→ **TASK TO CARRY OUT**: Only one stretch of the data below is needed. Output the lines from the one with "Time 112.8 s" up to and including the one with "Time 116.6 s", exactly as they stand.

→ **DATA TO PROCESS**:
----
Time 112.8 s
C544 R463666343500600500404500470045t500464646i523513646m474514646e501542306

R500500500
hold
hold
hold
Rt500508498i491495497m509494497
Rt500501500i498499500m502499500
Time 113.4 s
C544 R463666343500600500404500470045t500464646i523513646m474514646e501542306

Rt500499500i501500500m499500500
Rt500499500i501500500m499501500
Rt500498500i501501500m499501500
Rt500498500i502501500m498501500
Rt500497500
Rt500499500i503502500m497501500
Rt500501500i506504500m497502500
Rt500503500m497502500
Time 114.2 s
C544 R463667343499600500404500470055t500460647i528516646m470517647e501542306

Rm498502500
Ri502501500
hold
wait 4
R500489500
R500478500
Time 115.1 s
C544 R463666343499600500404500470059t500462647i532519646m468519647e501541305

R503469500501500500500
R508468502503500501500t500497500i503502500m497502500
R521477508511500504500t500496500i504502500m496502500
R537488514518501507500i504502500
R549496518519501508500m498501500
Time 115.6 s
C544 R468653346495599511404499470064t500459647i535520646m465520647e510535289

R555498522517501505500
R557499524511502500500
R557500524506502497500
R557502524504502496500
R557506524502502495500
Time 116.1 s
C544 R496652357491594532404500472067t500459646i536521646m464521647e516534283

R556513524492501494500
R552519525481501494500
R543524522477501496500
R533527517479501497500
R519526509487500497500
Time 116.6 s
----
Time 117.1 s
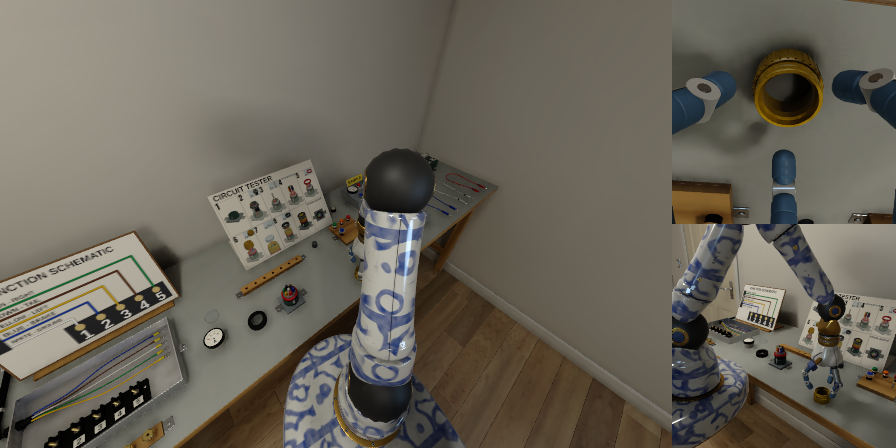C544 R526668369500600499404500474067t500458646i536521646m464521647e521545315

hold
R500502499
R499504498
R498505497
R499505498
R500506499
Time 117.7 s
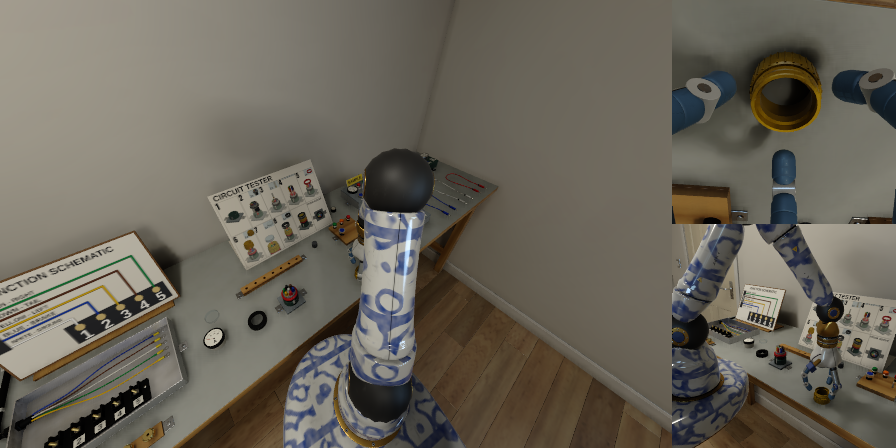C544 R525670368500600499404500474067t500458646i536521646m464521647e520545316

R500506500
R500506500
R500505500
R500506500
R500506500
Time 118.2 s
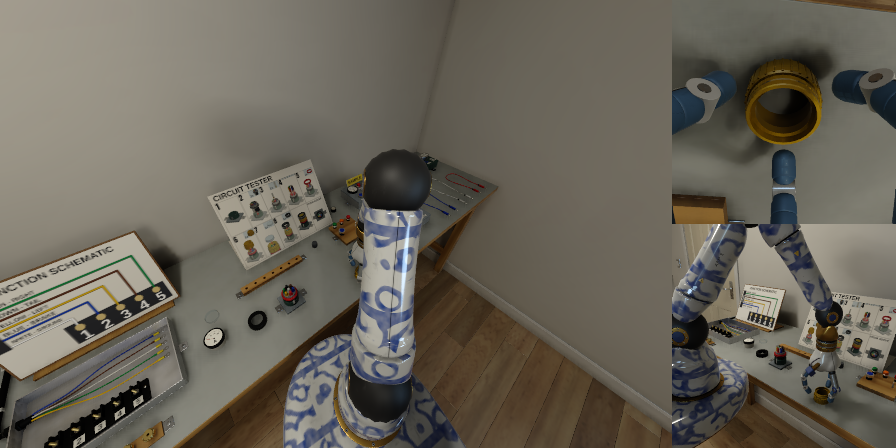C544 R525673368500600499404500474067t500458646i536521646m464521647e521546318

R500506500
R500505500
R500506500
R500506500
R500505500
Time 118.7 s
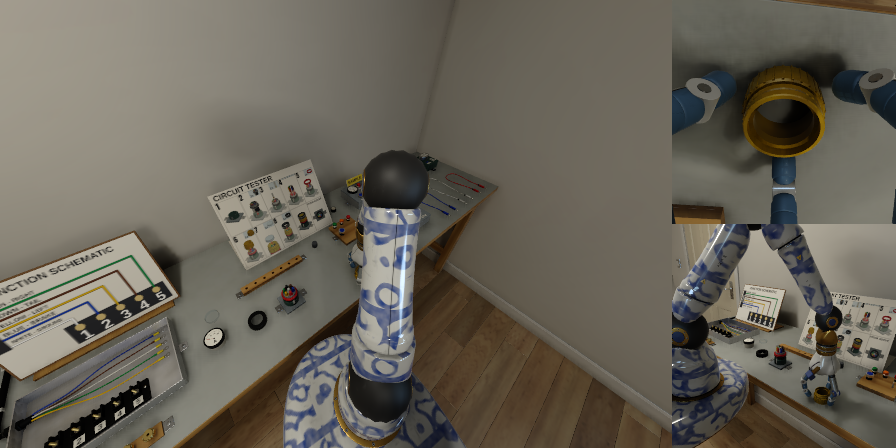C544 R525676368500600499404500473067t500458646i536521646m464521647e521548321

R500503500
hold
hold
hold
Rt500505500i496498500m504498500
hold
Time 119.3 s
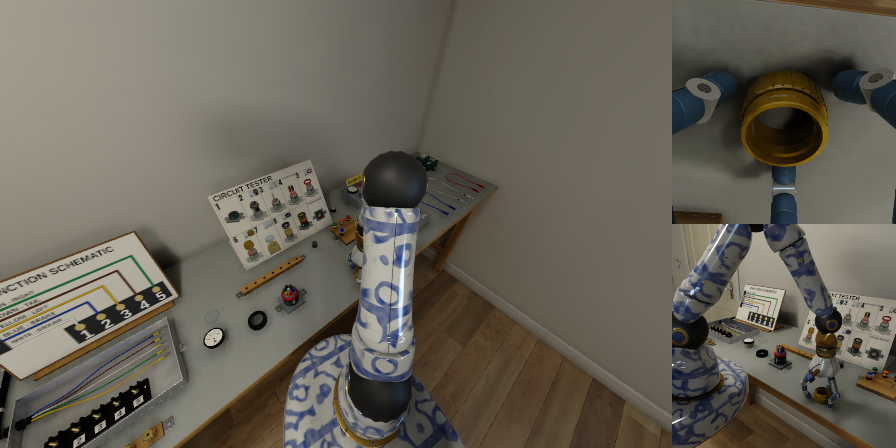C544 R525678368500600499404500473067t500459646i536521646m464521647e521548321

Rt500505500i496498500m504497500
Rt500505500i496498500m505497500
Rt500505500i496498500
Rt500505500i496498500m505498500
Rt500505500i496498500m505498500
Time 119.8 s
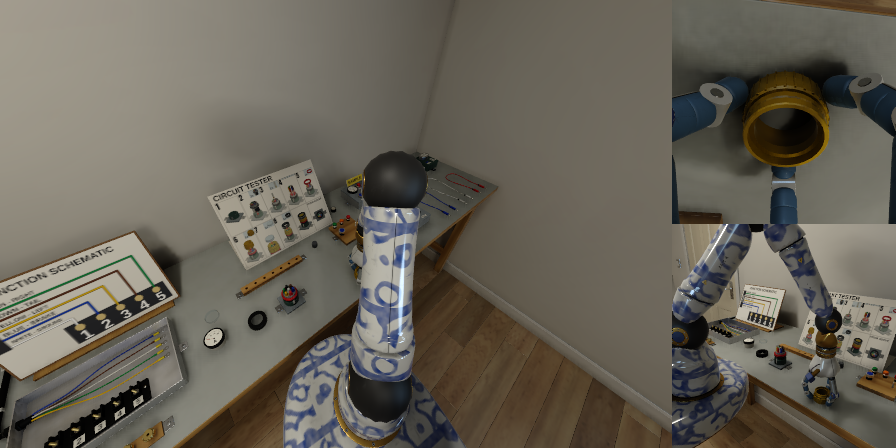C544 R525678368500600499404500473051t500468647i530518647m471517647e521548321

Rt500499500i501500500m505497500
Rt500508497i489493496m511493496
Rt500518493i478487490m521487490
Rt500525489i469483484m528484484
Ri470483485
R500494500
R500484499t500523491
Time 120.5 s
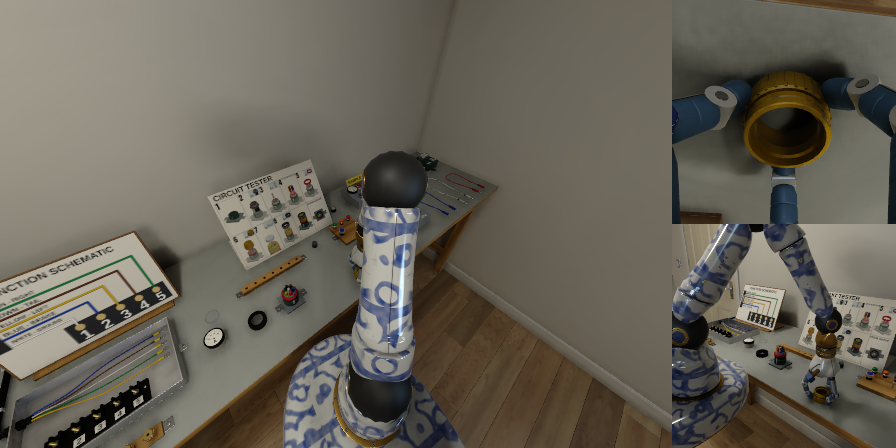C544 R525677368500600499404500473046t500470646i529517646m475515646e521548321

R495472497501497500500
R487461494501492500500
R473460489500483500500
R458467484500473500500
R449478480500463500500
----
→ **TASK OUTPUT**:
Time 112.8 s
C544 R463666343500600500404500470045t500464646i523513646m474514646e501542306

R500500500
hold
hold
hold
Rt500508498i491495497m509494497
Rt500501500i498499500m502499500
Time 113.4 s
C544 R463666343500600500404500470045t500464646i523513646m474514646e501542306

Rt500499500i501500500m499500500
Rt500499500i501500500m499501500
Rt500498500i501501500m499501500
Rt500498500i502501500m498501500
Rt500497500
Rt500499500i503502500m497501500
Rt500501500i506504500m497502500
Rt500503500m497502500
Time 114.2 s
C544 R463667343499600500404500470055t500460647i528516646m470517647e501542306

Rm498502500
Ri502501500
hold
wait 4
R500489500
R500478500
Time 115.1 s
C544 R463666343499600500404500470059t500462647i532519646m468519647e501541305

R503469500501500500500
R508468502503500501500t500497500i503502500m497502500
R521477508511500504500t500496500i504502500m496502500
R537488514518501507500i504502500
R549496518519501508500m498501500
Time 115.6 s
C544 R468653346495599511404499470064t500459647i535520646m465520647e510535289

R555498522517501505500
R557499524511502500500
R557500524506502497500
R557502524504502496500
R557506524502502495500
Time 116.1 s
C544 R496652357491594532404500472067t500459646i536521646m464521647e516534283

R556513524492501494500
R552519525481501494500
R543524522477501496500
R533527517479501497500
R519526509487500497500
Time 116.6 s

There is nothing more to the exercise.